Whenever we call into the refs interfaces we potentially have to reload
refs in case they have been concurrently modified, either in-process or
externally. While this happens somewhat automatically for loose refs
because we simply try to re-read the files, the "packed" backend will
reload its snapshot of the packed-refs file in case its stat info has
changed since last reading it.

In the reftable backend we have a similar mechanism that is provided by
`reftable_stack_reload()`. This function will read the list of stacks
from "tables.list" and, if they have changed from the currently stored
list, reload the stacks.
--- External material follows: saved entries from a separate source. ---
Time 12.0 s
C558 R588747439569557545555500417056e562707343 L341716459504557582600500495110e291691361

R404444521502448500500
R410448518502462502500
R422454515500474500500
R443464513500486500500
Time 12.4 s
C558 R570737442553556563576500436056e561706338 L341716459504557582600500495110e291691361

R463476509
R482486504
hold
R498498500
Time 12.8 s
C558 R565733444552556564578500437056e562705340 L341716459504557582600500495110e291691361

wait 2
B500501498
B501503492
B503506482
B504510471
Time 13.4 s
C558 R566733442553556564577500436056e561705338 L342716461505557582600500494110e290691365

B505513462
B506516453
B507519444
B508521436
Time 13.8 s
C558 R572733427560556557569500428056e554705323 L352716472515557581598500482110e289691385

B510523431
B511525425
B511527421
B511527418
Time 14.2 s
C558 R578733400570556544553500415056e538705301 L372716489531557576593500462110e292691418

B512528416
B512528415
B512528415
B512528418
This is heavily inefficient though, as we have
to check whether the stack is up-to-date on basically every read and
thus keep on re-reading the file all the time even if it didn't change
at all.

We can do better and use the same stat(3P)-based mechanism that the
"packed" backend uses. Instead of reading the file, we will only open
the file descriptor, fstat(3P) it, and then compare the info against the
cached value from the last time we have updated the stack. This should
always work alright because "tables.list" is updated atomically via a
rename, so even if the ctime or mtime wasn't granular enough to identify
a change, at least the inode number should have changed.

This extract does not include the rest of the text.